There is nothing special about it being in water, air or whatever.
For your dilemma, we need to re-define the parameters.
Let
VO = Volume of the Object in cubic inches, feet, or whatever you wish to choose.
WO = Weight of the Object in pounds
WW = Weight of the water the VO displaces in pounds.
If WO is less than WW, the object will weigh the same, but it will float. It will float at the waterline of the object where VO = WW
If WO = WW, the object will be in neutral buoyancy, whether on the surface (at which point the top of the object will be just at the surface of the water) or at a depth. It just won’t sink lower or rise higher.
If WO is more than WW, the object will sink.
When a submarine wants to dive to a depth,
It first adds enough weight (in this case in the form of water in onboard ballast tanks) to make WO greater than WW.
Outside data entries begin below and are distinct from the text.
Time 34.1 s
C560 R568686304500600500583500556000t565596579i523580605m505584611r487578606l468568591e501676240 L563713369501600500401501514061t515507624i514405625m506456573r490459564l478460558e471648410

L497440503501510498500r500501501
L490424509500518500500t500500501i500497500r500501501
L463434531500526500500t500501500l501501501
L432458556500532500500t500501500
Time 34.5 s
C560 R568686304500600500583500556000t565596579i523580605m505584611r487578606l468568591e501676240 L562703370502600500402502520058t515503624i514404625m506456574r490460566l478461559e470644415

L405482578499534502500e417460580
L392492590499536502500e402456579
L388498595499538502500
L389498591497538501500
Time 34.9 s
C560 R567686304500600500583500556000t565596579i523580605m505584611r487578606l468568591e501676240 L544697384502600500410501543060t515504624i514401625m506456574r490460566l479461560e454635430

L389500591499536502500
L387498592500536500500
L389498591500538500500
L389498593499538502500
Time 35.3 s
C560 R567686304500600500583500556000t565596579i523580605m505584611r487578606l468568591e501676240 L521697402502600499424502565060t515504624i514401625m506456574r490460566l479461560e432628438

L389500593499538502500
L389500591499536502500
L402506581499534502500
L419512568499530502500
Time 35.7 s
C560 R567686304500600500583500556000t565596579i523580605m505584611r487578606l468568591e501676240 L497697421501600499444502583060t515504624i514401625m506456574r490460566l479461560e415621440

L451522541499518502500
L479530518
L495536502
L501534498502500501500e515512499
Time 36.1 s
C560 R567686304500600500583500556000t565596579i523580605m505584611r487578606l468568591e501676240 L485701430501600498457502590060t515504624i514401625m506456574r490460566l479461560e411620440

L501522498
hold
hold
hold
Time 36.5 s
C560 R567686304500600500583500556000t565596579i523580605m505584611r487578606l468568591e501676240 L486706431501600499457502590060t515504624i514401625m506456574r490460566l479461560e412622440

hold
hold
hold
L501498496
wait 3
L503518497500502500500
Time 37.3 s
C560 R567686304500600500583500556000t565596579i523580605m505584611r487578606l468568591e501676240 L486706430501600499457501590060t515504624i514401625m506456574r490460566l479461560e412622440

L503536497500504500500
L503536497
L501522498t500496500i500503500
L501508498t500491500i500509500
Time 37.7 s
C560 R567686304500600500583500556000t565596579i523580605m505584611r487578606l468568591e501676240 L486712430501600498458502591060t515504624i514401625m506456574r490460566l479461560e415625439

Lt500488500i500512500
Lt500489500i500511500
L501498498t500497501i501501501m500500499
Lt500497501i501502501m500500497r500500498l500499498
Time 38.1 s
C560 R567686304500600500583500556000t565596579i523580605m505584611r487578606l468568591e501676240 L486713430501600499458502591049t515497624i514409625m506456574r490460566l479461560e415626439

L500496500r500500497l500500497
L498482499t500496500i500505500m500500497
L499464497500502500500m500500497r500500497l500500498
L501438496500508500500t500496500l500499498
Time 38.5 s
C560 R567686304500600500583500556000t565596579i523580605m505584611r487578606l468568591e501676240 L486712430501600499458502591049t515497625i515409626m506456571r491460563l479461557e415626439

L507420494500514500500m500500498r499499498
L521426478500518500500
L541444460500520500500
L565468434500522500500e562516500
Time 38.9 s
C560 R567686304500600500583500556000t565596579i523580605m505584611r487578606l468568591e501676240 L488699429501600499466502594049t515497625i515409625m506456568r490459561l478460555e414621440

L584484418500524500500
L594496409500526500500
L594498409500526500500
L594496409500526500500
To level off at depth, the submarine has to adjust WO to WW by using compressed air to blow the ballast water out of the submarine’s ballast tanks.
To surface, the submarine has to adjust its WO to be less than WW.
Hope this helps.
Sincere regards,
Mike Stewart
You are putting the cart before the horse. Before trying to develop a formula, you need to develop a mental “picture” of what is happening. Then the formula will become obvious. Archemedes' principle states that, under the influence of gravity, an object is buoyed up by a force that is equal to the weight of the volume of the fluid displaced by the object. So, for example, if the object is in a vacuum there is no buoyant force since “the weight of the volume of the displaced” is zero, because a vacuum has no mass no matter what its size. The attached web site provides more detail than can be presented in a medium like NEWTON. See http://hyperphysics.phy-astr.gsu.edu/hbase/pbuoy.html . This provides several examples you can examine. Do not be in a big hurry to derive a “formula”. Rather think about the examples on the web site.
Vince Calder
Let us do a thought experiment. If you raise the scale and beaker up so that the rock rests on the bottom of the beaker, you get the combined weight of beaker, water and rock.
Now, move the beaker down until the rock is off the bottom and being held by the string. What has changed? The srting is now holding the rock so that its weight is "lost" to the scale.
Draw a free body diagram of the entire system, ceiling, string, rock, water, beaker and scale and it should become clear.
Hope this helps.
Bob Avakian
W+U.
Think of it in terms of Newton’s third law. The suspended object must be pushing down on the water with a downward force of magnitude U.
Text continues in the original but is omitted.